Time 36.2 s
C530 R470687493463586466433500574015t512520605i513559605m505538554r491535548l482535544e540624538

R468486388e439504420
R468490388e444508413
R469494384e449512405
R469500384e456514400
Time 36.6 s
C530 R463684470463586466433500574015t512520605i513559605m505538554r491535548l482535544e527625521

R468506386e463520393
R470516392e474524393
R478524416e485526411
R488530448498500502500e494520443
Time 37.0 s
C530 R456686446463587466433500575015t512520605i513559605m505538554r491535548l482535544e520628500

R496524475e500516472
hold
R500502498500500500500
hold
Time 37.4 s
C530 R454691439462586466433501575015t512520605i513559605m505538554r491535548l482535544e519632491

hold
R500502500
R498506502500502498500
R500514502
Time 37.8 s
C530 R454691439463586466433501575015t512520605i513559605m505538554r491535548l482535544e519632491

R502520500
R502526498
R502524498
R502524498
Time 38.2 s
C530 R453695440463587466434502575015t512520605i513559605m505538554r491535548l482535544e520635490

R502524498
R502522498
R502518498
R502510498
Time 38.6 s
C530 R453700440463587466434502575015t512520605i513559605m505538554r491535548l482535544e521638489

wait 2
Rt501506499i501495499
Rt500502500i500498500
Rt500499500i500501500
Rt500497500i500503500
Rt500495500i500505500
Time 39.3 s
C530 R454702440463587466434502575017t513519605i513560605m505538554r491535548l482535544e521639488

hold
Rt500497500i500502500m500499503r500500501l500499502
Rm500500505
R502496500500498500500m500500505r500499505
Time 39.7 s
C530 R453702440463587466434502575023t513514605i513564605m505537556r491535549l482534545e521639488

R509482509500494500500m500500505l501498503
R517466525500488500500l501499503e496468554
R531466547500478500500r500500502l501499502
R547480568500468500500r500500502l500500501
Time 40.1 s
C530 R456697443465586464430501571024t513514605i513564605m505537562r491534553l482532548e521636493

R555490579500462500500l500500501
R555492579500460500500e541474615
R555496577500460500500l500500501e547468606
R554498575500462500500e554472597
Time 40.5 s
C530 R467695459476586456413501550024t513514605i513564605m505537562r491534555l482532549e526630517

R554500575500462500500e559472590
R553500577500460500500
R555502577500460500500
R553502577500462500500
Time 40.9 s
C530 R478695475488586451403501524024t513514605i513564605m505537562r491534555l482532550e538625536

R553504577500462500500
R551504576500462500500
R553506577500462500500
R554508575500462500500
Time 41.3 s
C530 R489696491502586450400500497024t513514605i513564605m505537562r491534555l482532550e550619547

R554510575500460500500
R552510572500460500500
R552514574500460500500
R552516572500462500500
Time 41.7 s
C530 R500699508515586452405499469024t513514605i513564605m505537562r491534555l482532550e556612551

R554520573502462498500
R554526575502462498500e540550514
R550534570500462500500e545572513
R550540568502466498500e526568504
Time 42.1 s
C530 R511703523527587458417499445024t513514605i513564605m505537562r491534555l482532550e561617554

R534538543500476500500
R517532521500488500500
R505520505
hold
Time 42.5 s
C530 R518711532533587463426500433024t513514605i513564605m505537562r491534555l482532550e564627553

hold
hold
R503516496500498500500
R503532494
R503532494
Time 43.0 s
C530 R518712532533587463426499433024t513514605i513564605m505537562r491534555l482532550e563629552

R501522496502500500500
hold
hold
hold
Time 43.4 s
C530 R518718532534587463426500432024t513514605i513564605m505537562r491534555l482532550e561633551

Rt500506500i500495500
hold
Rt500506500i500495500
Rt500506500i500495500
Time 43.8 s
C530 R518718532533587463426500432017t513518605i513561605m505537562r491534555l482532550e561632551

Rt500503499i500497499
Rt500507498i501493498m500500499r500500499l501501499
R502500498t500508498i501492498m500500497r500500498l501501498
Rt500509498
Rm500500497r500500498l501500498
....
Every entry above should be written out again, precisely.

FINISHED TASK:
Time 36.2 s
C530 R470687493463586466433500574015t512520605i513559605m505538554r491535548l482535544e540624538

R468486388e439504420
R468490388e444508413
R469494384e449512405
R469500384e456514400
Time 36.6 s
C530 R463684470463586466433500574015t512520605i513559605m505538554r491535548l482535544e527625521

R468506386e463520393
R470516392e474524393
R478524416e485526411
R488530448498500502500e494520443
Time 37.0 s
C530 R456686446463587466433500575015t512520605i513559605m505538554r491535548l482535544e520628500

R496524475e500516472
hold
R500502498500500500500
hold
Time 37.4 s
C530 R454691439462586466433501575015t512520605i513559605m505538554r491535548l482535544e519632491

hold
R500502500
R498506502500502498500
R500514502
Time 37.8 s
C530 R454691439463586466433501575015t512520605i513559605m505538554r491535548l482535544e519632491

R502520500
R502526498
R502524498
R502524498
Time 38.2 s
C530 R453695440463587466434502575015t512520605i513559605m505538554r491535548l482535544e520635490

R502524498
R502522498
R502518498
R502510498
Time 38.6 s
C530 R453700440463587466434502575015t512520605i513559605m505538554r491535548l482535544e521638489

wait 2
Rt501506499i501495499
Rt500502500i500498500
Rt500499500i500501500
Rt500497500i500503500
Rt500495500i500505500
Time 39.3 s
C530 R454702440463587466434502575017t513519605i513560605m505538554r491535548l482535544e521639488

hold
Rt500497500i500502500m500499503r500500501l500499502
Rm500500505
R502496500500498500500m500500505r500499505
Time 39.7 s
C530 R453702440463587466434502575023t513514605i513564605m505537556r491535549l482534545e521639488

R509482509500494500500m500500505l501498503
R517466525500488500500l501499503e496468554
R531466547500478500500r500500502l501499502
R547480568500468500500r500500502l500500501
Time 40.1 s
C530 R456697443465586464430501571024t513514605i513564605m505537562r491534553l482532548e521636493

R555490579500462500500l500500501
R555492579500460500500e541474615
R555496577500460500500l500500501e547468606
R554498575500462500500e554472597
Time 40.5 s
C530 R467695459476586456413501550024t513514605i513564605m505537562r491534555l482532549e526630517

R554500575500462500500e559472590
R553500577500460500500
R555502577500460500500
R553502577500462500500
Time 40.9 s
C530 R478695475488586451403501524024t513514605i513564605m505537562r491534555l482532550e538625536

R553504577500462500500
R551504576500462500500
R553506577500462500500
R554508575500462500500
Time 41.3 s
C530 R489696491502586450400500497024t513514605i513564605m505537562r491534555l482532550e550619547

R554510575500460500500
R552510572500460500500
R552514574500460500500
R552516572500462500500
Time 41.7 s
C530 R500699508515586452405499469024t513514605i513564605m505537562r491534555l482532550e556612551

R554520573502462498500
R554526575502462498500e540550514
R550534570500462500500e545572513
R550540568502466498500e526568504
Time 42.1 s
C530 R511703523527587458417499445024t513514605i513564605m505537562r491534555l482532550e561617554

R534538543500476500500
R517532521500488500500
R505520505
hold
Time 42.5 s
C530 R518711532533587463426500433024t513514605i513564605m505537562r491534555l482532550e564627553

hold
hold
R503516496500498500500
R503532494
R503532494
Time 43.0 s
C530 R518712532533587463426499433024t513514605i513564605m505537562r491534555l482532550e563629552

R501522496502500500500
hold
hold
hold
Time 43.4 s
C530 R518718532534587463426500432024t513514605i513564605m505537562r491534555l482532550e561633551

Rt500506500i500495500
hold
Rt500506500i500495500
Rt500506500i500495500
Time 43.8 s
C530 R518718532533587463426500432017t513518605i513561605m505537562r491534555l482532550e561632551

Rt500503499i500497499
Rt500507498i501493498m500500499r500500499l501501499
R502500498t500508498i501492498m500500497r500500498l501501498
Rt500509498
Rm500500497r500500498l501500498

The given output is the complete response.